Abstract
Introduction
Patients with Parkinson disease (PD) are unable to generate adequate amplitude of movement and maintain internal gait rhythm because of a dopaminergic deficiency in the nigrostriatal pathway. 1 This results in an abnormal gait pattern characterized by reduced gait speed, shortened stride length, and a longer double-limb support phase. 2 Despite optimal medical and surgical therapies, patients with PD develop progressive gait disturbances and disability.2-4 Therefore, improving walking ability is a primary goal in PD rehabilitation. 5
Physiotherapy (PT) aimed at enabling patients to maintain their maximum level of activity and independence is often prescribed, 6 but with the exception of rhythmic cueing strategies, 7 treatments for gait have modest benefit. 6 Electromechanical devices and treadmill training (TT) may improve walking ability in PD.8,9 Animal models of PD suggested that training programs based on exercise may increase neuroprotection and neurorestoration. 10
As to the issue of motor learning, sequential movements such as walking are acquired through a process of implicit learning becoming automatic with practice.11,12 In PD, implicit learning impairment emerges with progression of the disease, whereas explicit learning is impaired in the early stage of illness as a consequence of early deficits in attention and working memory. 12 Task-specific paradigms may improve the retention of motor skill learning in adults with PD. 13 Miyai and colleagues evaluated the short- and long-term effects of a 4-week body weight–supported TT in patients with PD, reporting greater improvements in motor performance and walking ability compared with conventional PT.14,15 In addition, TT without body weight support has been reported to better improve walking ability, lower-extremity tasks, and dynamic balance than conventional PT in PD8,16,17 even after a single session. 5 Moreover, it has been observed that specific exercise programs based on incremental speed-dependent TT may improve walking ability and reduce postural instability in PD. 18
A pilot study that aimed to evaluate the potential effects of TT with robot assistance on reducing of freezing of gait (FOG) reported promising results for FOG symptoms and walking ability. 19 To date, no randomized controlled trial (RCT) has been carried out to primarily analyze the effects of robot-assisted gait training (RAGT) on walking ability in people with PD.
The main aim of this RCT was to evaluate whether a rehabilitation program consisting of RAGT could be more effective than a conventional PT program for improving walking ability (ie, gait speed and walking capacity) in patients with PD. The secondary aim was to examine how RAGT could influence spatiotemporal gait parameters and whether this could have a positive impact on fatigue and severity of disease in PD.
Methods
This RCT was performed in the Neurological Rehabilitation Unit of the Azienda Ospedaliera-Universitaria Integrata of Verona, Italy.
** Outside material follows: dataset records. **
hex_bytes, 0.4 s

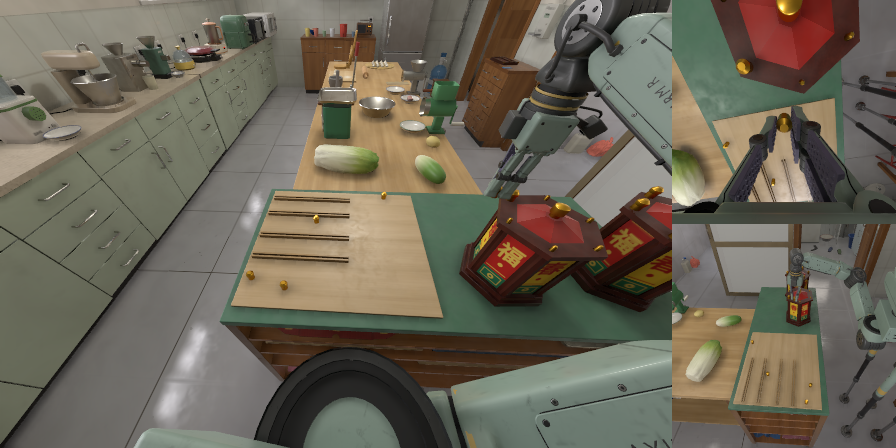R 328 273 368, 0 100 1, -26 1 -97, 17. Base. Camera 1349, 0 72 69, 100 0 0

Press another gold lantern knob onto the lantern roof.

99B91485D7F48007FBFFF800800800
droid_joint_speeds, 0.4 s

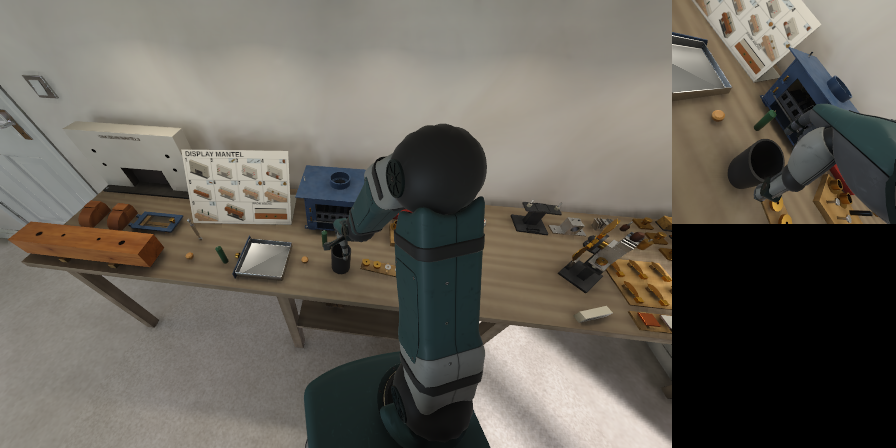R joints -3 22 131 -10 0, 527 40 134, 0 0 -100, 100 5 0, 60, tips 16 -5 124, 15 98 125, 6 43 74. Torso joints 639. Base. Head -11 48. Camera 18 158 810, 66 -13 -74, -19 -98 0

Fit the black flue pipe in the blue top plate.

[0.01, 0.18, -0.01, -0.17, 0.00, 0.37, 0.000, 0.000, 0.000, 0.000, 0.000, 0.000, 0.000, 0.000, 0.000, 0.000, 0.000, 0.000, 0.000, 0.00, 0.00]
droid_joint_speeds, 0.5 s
Inclusion criteria were confirmed idiopathic PD, Hoehn and Yahr stage of 2.5 or 3, 20 and Mini-Mental State Examination score >23. 21 Exclusion criteria were severe dyskinesias or “on-off” phases, change of PD medication during the study, deficits of somatic sensation in the lower limbs, vestibular disorders or paroxysmal vertigo, other neurological or orthopedic conditions involving the lower limbs, and cardiovascular comorbidity.
All participants were outpatients and gave their informed consent for participation in the study. The study was carried out according to the Declaration of Helsinki and was approved by the local ethics committee.
Prior to testing, participants were divided into 2 groups according to a simple randomization scheme 22 using a randomization list locked in a desk drawer accessible only to the principal investigator. During the study, participants were instructed to take their PD medications regularly and were tested and trained 1 to 2.5 hours after taking their morning dose. Participants did not perform any type of rehabilitation in the 3 months before the study nor did they undergo any form of PT other than that scheduled in the study protocol.
Treatment Procedures
Each patient underwent a training program consisting of twelve 45-minute sessions (including rest periods), 3 days a week (Monday, Wednesday, and Friday) for 4 consecutive weeks.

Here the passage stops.